What had I done to attract that kind of contact, I wondered. Was the baggy Walmart brand ‘Purple Rain’ shirt and baggy black pants I was wearing so enticing that this strange man felt compelled to put his hands on my body? And most of all, hadn’t I aged out of this sort of harassment? No, it would seem I had not. Whether I, a woman, am aged 8 or 43, there will always be a man who feels he has the right to have unfettered access to my body. 

Then there was the realization of my own limits: As a mother, I spend a lot of time thinking about how and in what ways I can and must protect my children. However, at 10:36am two Saturdays ago, I couldn’t even protect my damn self with my daughter standing right next to me. This is humbling, to say the least. 

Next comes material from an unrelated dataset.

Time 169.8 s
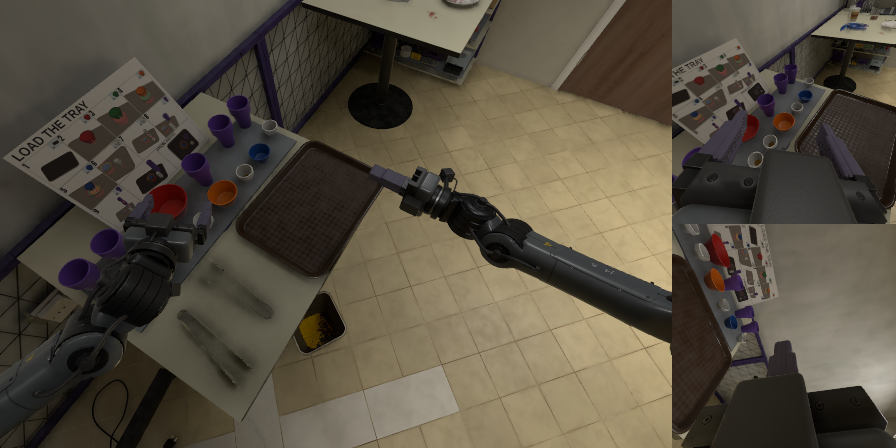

We have just entered 16 Days of Activism Against Gender Based Violence, and in the nine days since my assault, I have seen a terrifying video of a police officer assaulting a woman in Ghana (which I will not share) and a major Ghanaian media house asking people to justify the assault they have experienced.

What kind of confidence are victims expected to have in institutions when they treat serious issues like assault like this?

The cavalier, callous and casual attitudes towards sexual assault are by no means a local problem, nor does one gender solely own fault. We are all trapped in this toxic cauldron of patriarchy – striving to unlearn and undo the lessons we’ve spent a lifetime stewing in – but every day I see glimmers of hope. I believe that in time, we will blow the lid off of this fetid pot and set ourselves free.